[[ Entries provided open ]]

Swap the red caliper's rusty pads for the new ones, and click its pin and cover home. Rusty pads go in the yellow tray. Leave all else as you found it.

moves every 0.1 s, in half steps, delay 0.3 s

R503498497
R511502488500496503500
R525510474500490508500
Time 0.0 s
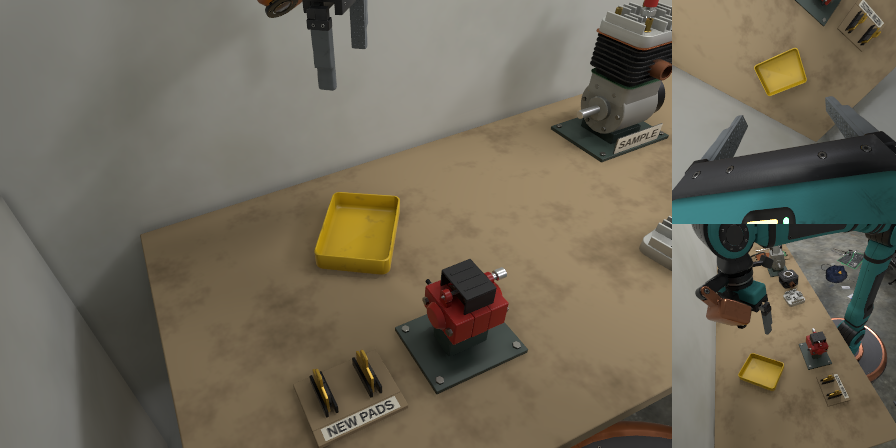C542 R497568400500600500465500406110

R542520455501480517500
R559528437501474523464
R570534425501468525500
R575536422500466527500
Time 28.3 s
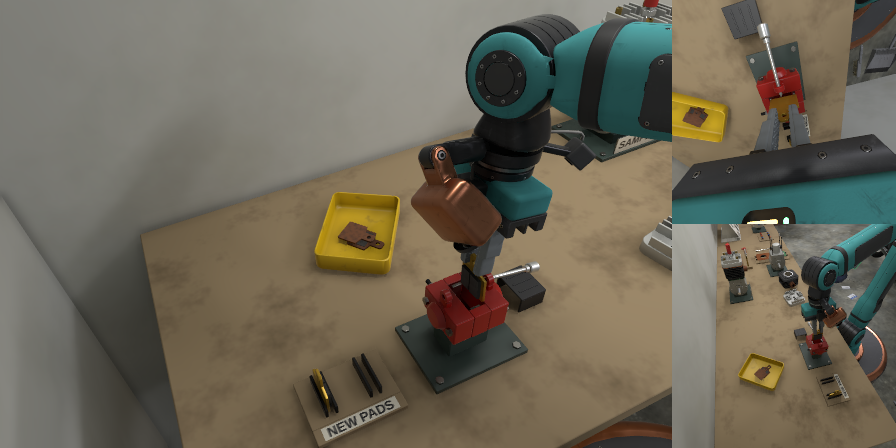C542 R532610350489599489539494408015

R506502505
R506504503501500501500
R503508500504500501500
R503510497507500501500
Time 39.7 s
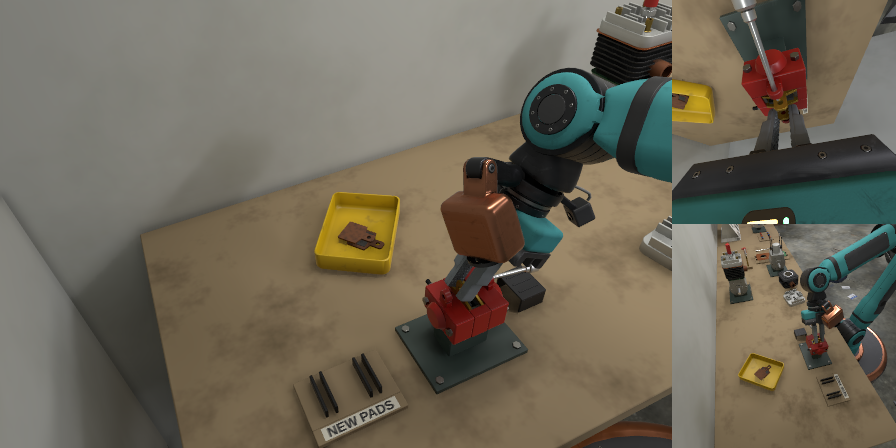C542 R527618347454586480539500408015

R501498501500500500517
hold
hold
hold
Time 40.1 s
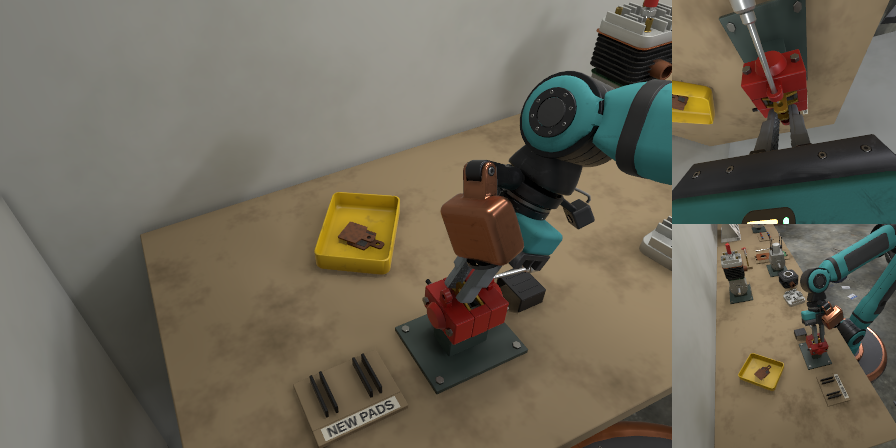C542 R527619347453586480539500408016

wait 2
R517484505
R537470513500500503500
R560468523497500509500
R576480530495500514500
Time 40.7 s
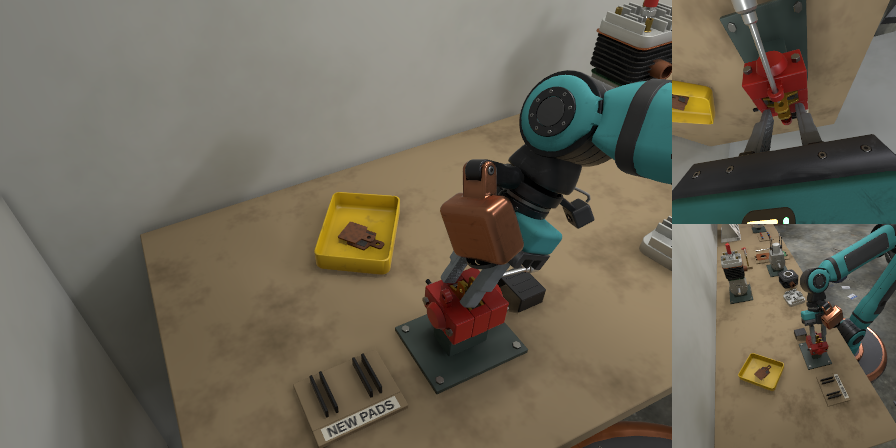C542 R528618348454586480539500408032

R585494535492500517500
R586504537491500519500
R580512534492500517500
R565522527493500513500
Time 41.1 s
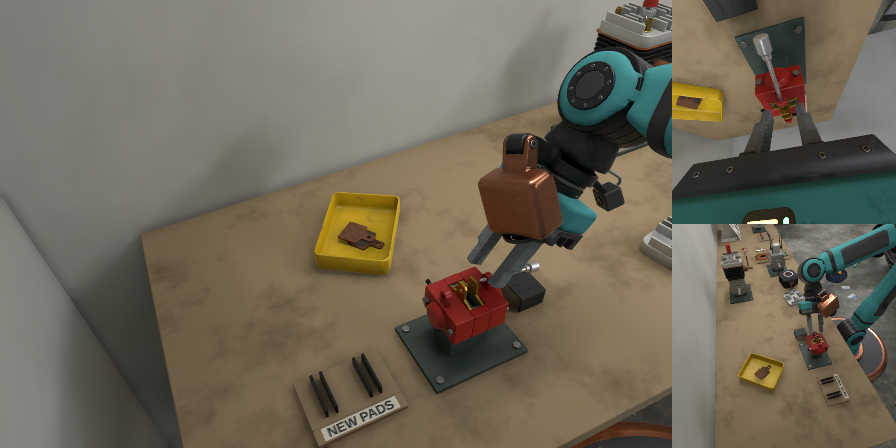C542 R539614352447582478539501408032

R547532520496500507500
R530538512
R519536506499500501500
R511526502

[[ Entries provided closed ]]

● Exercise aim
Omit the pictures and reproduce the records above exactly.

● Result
Swap the red caliper's rusty pads for the new ones, and click its pin and cover home. Rusty pads go in the yellow tray. Leave all else as you found it.

moves every 0.1 s, in half steps, delay 0.3 s

R503498497
R511502488500496503500
R525510474500490508500
Time 0.0 s
C542 R497568400500600500465500406110

R542520455501480517500
R559528437501474523464
R570534425501468525500
R575536422500466527500
Time 28.3 s
C542 R532610350489599489539494408015

R506502505
R506504503501500501500
R503508500504500501500
R503510497507500501500
Time 39.7 s
C542 R527618347454586480539500408015

R501498501500500500517
hold
hold
hold
Time 40.1 s
C542 R527619347453586480539500408016

wait 2
R517484505
R537470513500500503500
R560468523497500509500
R576480530495500514500
Time 40.7 s
C542 R528618348454586480539500408032

R585494535492500517500
R586504537491500519500
R580512534492500517500
R565522527493500513500
Time 41.1 s
C542 R539614352447582478539501408032

R547532520496500507500
R530538512
R519536506499500501500
R511526502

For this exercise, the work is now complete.